摊主等汽车的尾灯消失在胡同转角,才低声回答:“嗯,听说他是去亲自赔偿那些工人家属的。”
余温眉头微蹙。
天色黯淡,村子大道上有两排稀疏亮着的灯,再就是各家各户院子里映出的浅浅灯光。
简单用过一碗白粥后,余温从摊主爱人手里接过一沓贴纸,与时浅结伴往村子的北面去。
她们的工作很简单,只需要在电线杆和路灯杆上准确地贴上崭新的指路贴纸,例如前方300米草莓园,右转垂钓区等等,覆盖住旧的就可以。
二人都想早些结束工作,故只专注贴纸,甚少交流,直到发现有两座电线杆被三辆低调的黑色汽车给挡在了墙根下。
车子停得霸道刁钻,余温和时浅好容易挤进砖墙和车门的缝隙中,忽闻院子里似有激烈的争吵。
暗黄灯光下,两人对视一眼,纷纷竖起耳朵。
“老板,你的钱我们不要。”说话的像是这家的主人,“我侄子搞了半辈子的工程,兢兢业业,一丝不苟,却被埋在自己建的酒店下面,我一定要替他讨个说法!”

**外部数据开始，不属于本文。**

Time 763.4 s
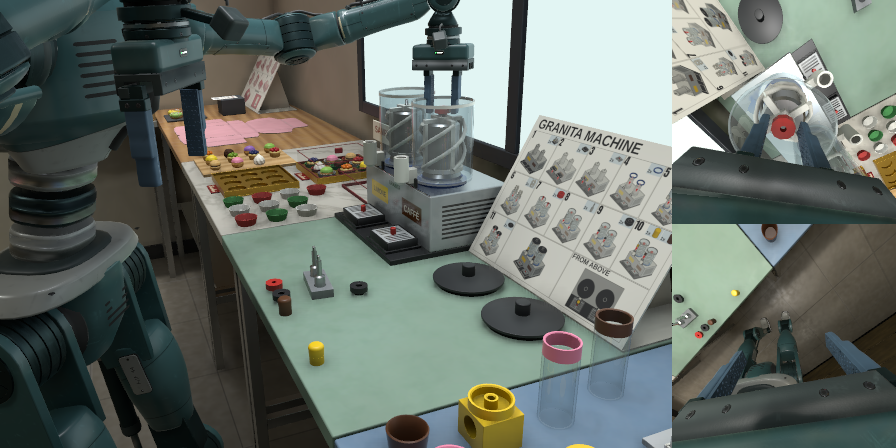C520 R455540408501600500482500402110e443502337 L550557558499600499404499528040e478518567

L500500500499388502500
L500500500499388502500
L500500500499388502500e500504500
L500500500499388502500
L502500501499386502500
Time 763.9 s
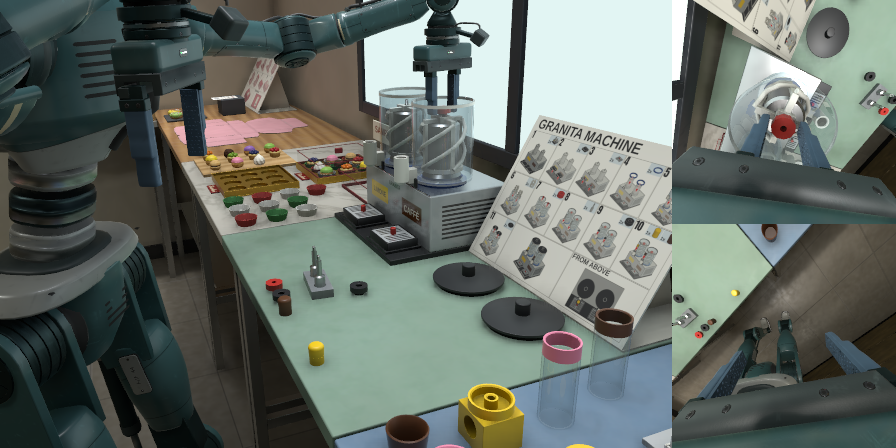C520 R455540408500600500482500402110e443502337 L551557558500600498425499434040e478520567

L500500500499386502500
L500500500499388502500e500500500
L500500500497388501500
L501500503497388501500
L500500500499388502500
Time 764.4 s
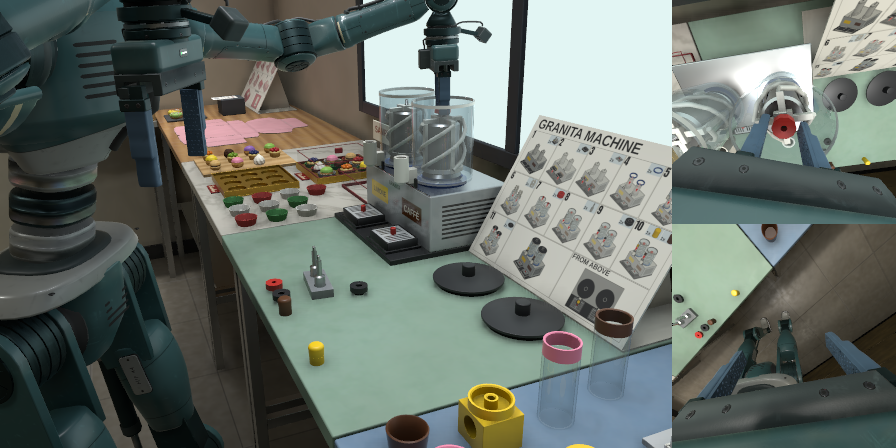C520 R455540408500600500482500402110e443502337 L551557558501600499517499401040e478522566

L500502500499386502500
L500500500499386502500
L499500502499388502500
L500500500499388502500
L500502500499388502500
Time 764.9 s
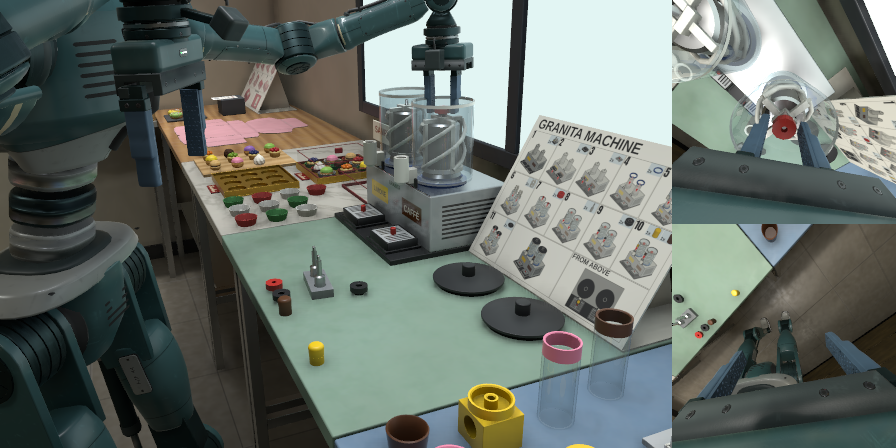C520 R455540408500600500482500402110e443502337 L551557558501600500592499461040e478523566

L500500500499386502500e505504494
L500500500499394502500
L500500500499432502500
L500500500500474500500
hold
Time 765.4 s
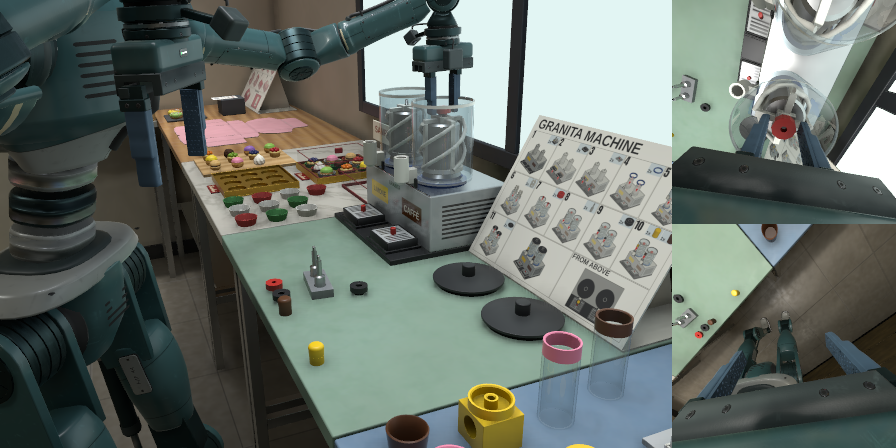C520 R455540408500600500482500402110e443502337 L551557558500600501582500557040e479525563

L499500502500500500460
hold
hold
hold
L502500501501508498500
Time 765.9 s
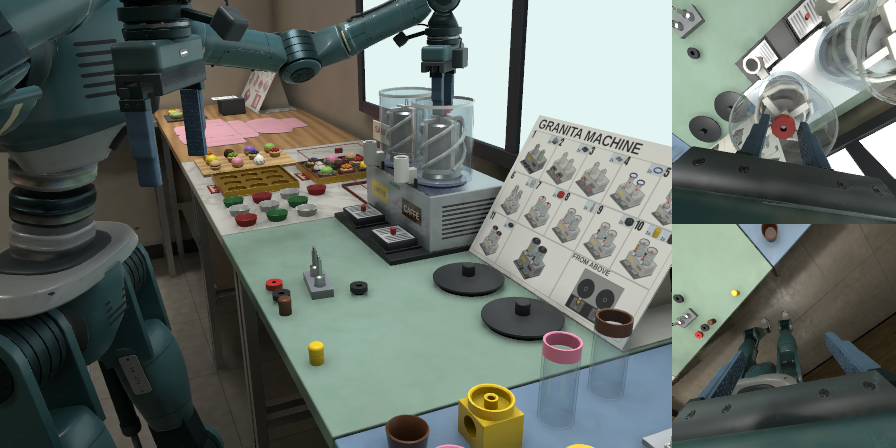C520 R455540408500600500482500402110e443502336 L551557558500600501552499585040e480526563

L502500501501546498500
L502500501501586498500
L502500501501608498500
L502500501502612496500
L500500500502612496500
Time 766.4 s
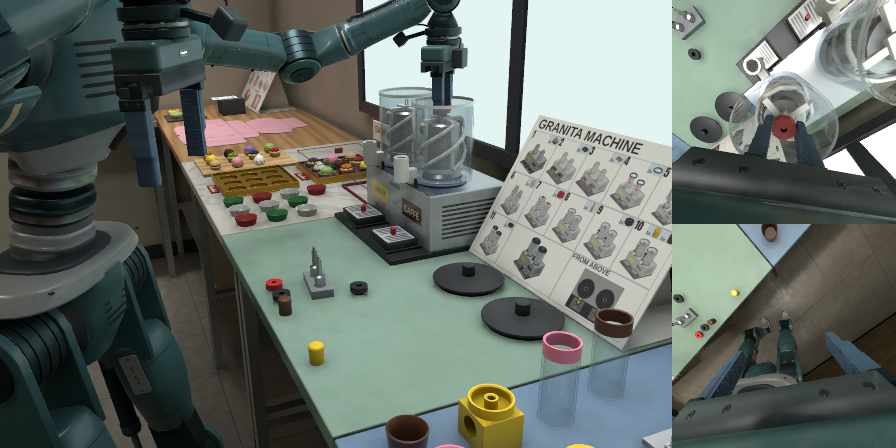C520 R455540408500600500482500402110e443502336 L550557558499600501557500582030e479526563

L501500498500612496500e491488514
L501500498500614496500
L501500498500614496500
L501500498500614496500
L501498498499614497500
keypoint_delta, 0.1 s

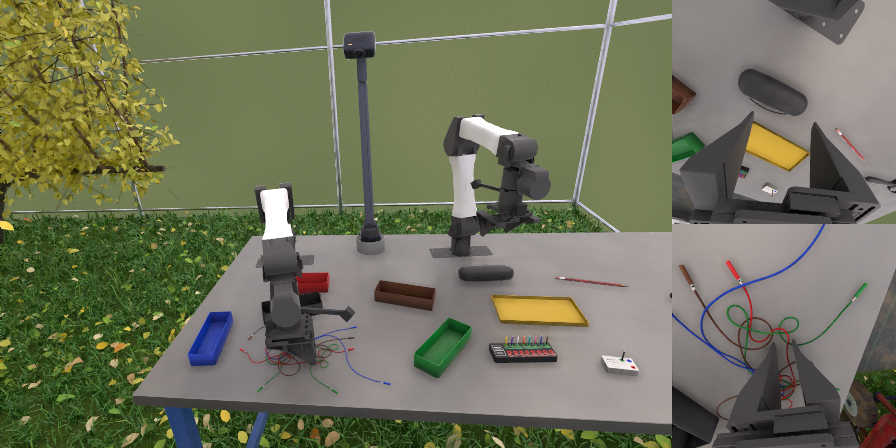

“喔?什么说法。”沙哑的回答不紧不慢,听起来是位老人。
中年男子声音激昂:“地震后我去废墟看过,建筑材料绝对有问题!上面印着合格,可却脆得跟竹子一样……老板,您的精力不用放在慰问我们家属身上,应该去追责那些以次充好、中饱私囊的人啊!”
积云遮住月光,浅夜更加幽暗。
“啪,啪,啪。”
三道击掌声缓缓响起,听得人发毛。
院子主人像是意识到什么,嗓音渐渐发颤:“老板?您什么意思。”
老人倚在轮椅里,身体与皮垫发出摩擦声。
“很快就是绿江一年一度的全民文化盛会,和往常一样,今年各地的媒体依旧会到现场进行直播。”
“老刘啊,你还是不要去了吧。”
“为,为什么不能去?”
“大概是因为……”老人操纵轮椅调转方向,声音渐渐往院门而去,“你在家里跌了一跤,腿受伤了吧。”
话音落地,数道沉重的脚步声在院子里踏响,伴随着金属棍棒在手掌掂量的声音。
“你们,唔……”
墙外,余温紧张地忘记了呼吸。时浅双手握拳,满面不忍,想要站起身离开,却一不小心跌坐在土垄上,肩背靠向汽车。
夜幕中,忽然传来急促的鸣笛声,如平地惊雷。
“嘀——嘀——”
是汽车的警报器。
余温双眼蓦地瞪大,顾不得别的,当即拉住时浅的手臂向外狂奔。
院子里,人们的动作瞬时凝固,转眼间,几个大汉飞速夺门而出。
他们左顾右盼,见车旁没有人影,而它们与院墙之间的土地上可见几个深深小小的足印。
“追。”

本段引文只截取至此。